Since my first arrival in this Quarter, I have in Obedience to your Excellency’s Orders of the 9th Ultimo been Endeavouring to forward the Troops to Tyconderoga, part of four Regiments vizt Colo. Marshalls, Brewers, Bradfords, and Francis’s have marched, and Some of them I suppose by this Time have reached the place of their Destination,1 A Considerable number belonging to Other Regiments are to march this week, The Colonels Are much Embarrassed in procuring Arms & Blankets for their men, This State having been much drained of those Articles heretofore, The week before last I applied to the Assembly in the most pressing manner, desiring that Some mode might be devised for furnishing the Troops—They have now Committees out in the differant Counties Collecting Blankets, and numbers will Soon be ready to be delivered, As to Arms I cannot See that they can be Obtained here in Sufficient numbers, being Informed that a number were returned into the Store at Tyconderoga, I have Directed Some of the Officers to March part of their recruits without Arms. The Best of the Arms that were in the Hands of the Soldiery at the Close of the Campaign of 1775, your Excellency is Sensible were Stopt, apraised and purchased for the Army, And large Numbers were Bought up in this State the last year by different Officers who were Sent Out for that purpose; the greater part of which were returned at the Close of the last Campaign into the Stores at Peeks-Kill & Fish Kills and before I left that place the New York and Connecticut Recruits, were Arming with them. I Imagine that your Excellency will think it but reasonable, That the Troops of this State should have a Part of them and I Submit it to your Excellency whether it would not be Expedient to forward Some of them to Albany.
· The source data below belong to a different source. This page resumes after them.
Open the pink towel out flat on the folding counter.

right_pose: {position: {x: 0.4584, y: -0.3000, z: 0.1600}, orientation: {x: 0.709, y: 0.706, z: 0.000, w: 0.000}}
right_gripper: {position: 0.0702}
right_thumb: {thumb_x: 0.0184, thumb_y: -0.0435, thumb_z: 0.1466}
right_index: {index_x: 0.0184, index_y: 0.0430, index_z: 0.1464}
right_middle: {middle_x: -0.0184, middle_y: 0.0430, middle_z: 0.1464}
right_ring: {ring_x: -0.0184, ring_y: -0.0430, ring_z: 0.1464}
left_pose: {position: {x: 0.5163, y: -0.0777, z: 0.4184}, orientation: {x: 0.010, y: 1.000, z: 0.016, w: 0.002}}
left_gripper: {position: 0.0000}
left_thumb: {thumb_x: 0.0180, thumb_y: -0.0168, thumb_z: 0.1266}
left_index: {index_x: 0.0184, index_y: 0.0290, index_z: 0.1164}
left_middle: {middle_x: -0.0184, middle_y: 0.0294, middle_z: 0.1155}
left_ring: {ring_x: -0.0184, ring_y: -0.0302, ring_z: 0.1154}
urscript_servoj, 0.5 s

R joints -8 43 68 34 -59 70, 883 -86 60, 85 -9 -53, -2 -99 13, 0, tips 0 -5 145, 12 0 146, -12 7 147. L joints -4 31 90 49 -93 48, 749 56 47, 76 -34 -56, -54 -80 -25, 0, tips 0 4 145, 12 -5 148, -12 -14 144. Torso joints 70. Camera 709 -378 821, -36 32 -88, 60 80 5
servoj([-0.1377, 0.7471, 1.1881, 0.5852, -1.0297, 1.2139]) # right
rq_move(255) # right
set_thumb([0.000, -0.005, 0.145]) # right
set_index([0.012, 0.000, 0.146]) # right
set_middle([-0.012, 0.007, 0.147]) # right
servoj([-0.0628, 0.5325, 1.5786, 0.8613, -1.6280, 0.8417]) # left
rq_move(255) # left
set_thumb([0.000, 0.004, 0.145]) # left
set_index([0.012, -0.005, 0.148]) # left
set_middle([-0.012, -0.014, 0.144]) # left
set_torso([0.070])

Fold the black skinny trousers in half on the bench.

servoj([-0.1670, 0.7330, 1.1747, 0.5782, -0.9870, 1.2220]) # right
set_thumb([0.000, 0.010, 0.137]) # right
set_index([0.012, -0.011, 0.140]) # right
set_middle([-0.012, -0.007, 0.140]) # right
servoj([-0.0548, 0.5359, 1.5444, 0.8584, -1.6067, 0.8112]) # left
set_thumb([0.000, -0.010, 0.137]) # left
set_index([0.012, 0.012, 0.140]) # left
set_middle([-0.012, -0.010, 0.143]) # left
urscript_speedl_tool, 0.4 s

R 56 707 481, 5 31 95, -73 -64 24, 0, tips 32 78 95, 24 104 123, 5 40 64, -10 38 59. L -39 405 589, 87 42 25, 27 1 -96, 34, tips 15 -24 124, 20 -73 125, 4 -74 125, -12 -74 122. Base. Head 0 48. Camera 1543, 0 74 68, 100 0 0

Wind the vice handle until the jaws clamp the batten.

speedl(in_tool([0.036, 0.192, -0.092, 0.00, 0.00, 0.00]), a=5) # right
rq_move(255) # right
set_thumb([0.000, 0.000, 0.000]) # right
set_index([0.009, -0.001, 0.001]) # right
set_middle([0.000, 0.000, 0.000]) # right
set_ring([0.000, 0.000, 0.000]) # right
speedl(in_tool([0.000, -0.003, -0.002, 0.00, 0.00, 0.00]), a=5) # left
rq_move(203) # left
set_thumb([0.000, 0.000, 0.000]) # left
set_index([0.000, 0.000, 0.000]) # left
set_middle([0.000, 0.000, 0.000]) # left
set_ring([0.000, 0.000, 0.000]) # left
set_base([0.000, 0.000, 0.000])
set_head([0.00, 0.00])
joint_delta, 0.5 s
As to the Number of recruits Already, nither the Council, or my self, have as yet been Able to get Complete returns, Altho repeatedly Called for, the Week before last about 3080 had passed Muster, and I should think the Number now enlisted is between 4 & 5000, I shall Endeavour to Inform your Excellency of the number as I may from Time to Time, be able to Obtain them.
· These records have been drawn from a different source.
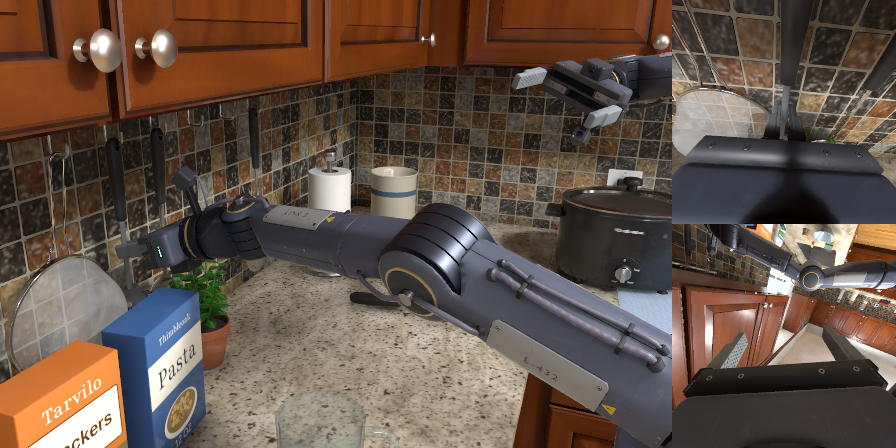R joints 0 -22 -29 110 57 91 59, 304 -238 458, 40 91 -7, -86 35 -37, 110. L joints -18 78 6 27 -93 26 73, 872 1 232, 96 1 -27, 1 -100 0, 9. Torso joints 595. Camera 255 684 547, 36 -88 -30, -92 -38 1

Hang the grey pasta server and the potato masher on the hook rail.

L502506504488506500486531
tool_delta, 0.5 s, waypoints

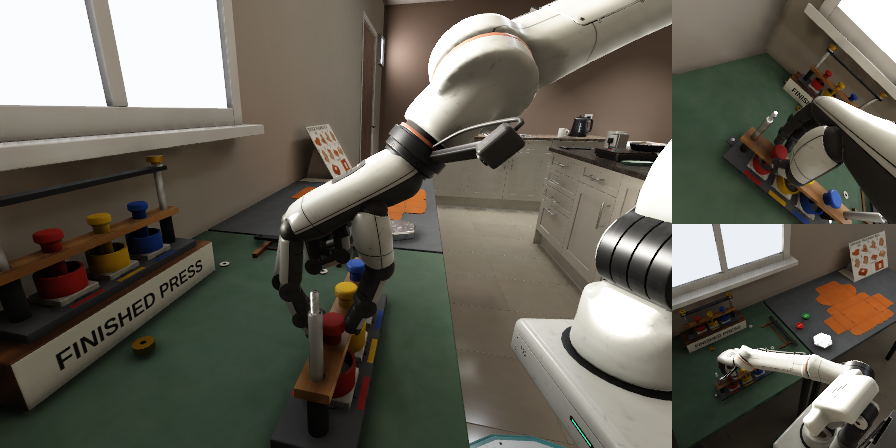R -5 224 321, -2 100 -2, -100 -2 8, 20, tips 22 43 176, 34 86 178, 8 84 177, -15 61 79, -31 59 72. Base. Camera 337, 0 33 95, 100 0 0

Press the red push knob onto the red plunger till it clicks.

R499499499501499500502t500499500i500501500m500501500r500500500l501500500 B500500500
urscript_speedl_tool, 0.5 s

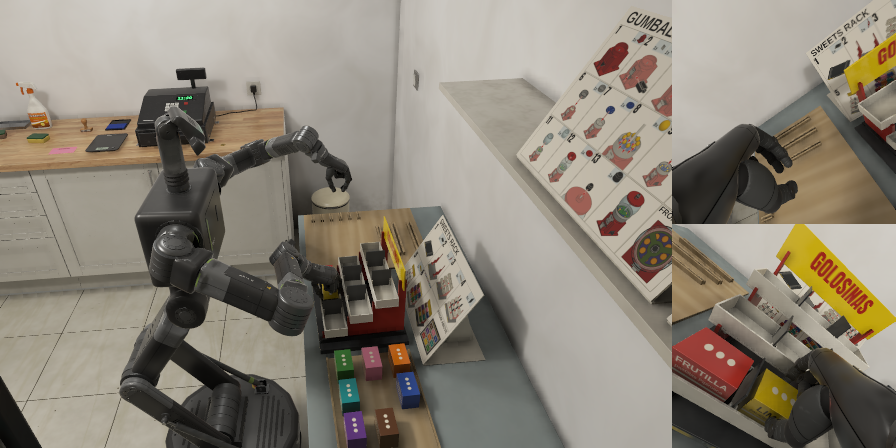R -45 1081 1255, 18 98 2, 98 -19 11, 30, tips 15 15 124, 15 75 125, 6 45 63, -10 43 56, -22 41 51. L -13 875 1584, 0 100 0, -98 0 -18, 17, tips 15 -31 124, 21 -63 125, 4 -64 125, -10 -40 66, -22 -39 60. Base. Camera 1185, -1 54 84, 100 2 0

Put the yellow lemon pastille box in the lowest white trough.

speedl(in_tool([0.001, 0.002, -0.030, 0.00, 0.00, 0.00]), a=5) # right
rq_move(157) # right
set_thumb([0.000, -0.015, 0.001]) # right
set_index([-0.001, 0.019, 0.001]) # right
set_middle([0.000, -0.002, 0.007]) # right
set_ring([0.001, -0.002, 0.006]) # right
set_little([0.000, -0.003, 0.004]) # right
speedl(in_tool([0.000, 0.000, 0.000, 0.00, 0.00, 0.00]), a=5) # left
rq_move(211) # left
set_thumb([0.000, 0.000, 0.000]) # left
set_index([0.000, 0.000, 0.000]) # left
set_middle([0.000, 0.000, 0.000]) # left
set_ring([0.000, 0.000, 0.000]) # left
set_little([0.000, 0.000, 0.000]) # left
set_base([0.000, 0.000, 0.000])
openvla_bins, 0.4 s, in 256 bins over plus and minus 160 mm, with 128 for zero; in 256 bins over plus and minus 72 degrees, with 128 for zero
The recruiting Service in Some places is very Successfull, in Others not so. The State has added £20 to the Continental Bounty as your Excellency has been heretofore Informed. Each Towns Quota of the 15 Battalions has been Sent to them, The Towns have Still Enhanced the Bounty, in General £24 more, which makes in the whole £50, and Some Towns I am Just Informed are even exceeding that. This I think is Egregious folly, and I fear will tend to make the Troops Uneasy where the Encouragment is Unequal. But the Source of this Extravagance was the giving many of the militia who have been Sent out, from Ten to Sixteen pounds for a few weeks absence, However I hope the Quota of this State will be now Soon raised, altho in a very Burthensome manner.
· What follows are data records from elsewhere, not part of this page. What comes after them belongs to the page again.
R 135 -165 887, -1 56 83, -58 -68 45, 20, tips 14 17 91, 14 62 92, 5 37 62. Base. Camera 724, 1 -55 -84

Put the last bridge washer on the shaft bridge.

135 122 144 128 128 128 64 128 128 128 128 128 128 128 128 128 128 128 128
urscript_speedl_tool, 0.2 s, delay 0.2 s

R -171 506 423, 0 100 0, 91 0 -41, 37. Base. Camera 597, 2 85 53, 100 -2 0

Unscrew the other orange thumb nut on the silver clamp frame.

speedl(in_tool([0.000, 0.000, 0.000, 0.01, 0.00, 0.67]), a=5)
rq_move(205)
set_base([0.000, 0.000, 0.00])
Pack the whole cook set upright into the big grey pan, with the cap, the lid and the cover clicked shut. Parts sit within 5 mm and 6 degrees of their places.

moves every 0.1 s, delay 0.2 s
The Friends of Major Austin, who was dismised from the Service for Burning the Houses the last fall at White Plains, are Solliciting that He may be again Admitted into the Army.2 The Assembly would Commission him, but are apprehensive that it might give Umbrage to your Excellency, I have been Asked the Question, But dare not advise, Untill I Know your Pleasure, which should you please to hint, I would advise accordingly. I have the Honor to be Very respectfully your Excellencys most Humble Servt
ALS, DLC:GW; ADfS, MHi: Heath Papers.
1. Colonels Thomas Marshall, Samuel Brewer, Gamaliel Bradford, and Ebenezer Francis commanded the 10th, 12th, 14th, and 11th Massachusetts regiments, respectively. Samuel Brewer (1733–1781) of Waltham, Mass., who had been a captain in the French and Indian War, had served as a brigade major under Brig. Gen. John Thomas in 1775. He was appointed colonel of the 12th Massachusetts Regiment in November 1776. Brewer was cashiered from the army in September 1778 after being tried and convicted of “embezzling or misapplying” part of an allotment of cloth that the Massachusetts board of war had designated for his regiment (see General Orders, 29 Sept. 1778). Gamaliel Bradford (1731–1807) of Duxbury, who also had served as a captain in the French and Indian War, was appointed lieutenant colonel of Marshall’s Massachusetts militia regiment in May 1776. Bradford was elected colonel of the 14th Massachusetts Regiment on 19 Nov. 1776 and served to 1 Jan. 1781, when the regiment was disbanded.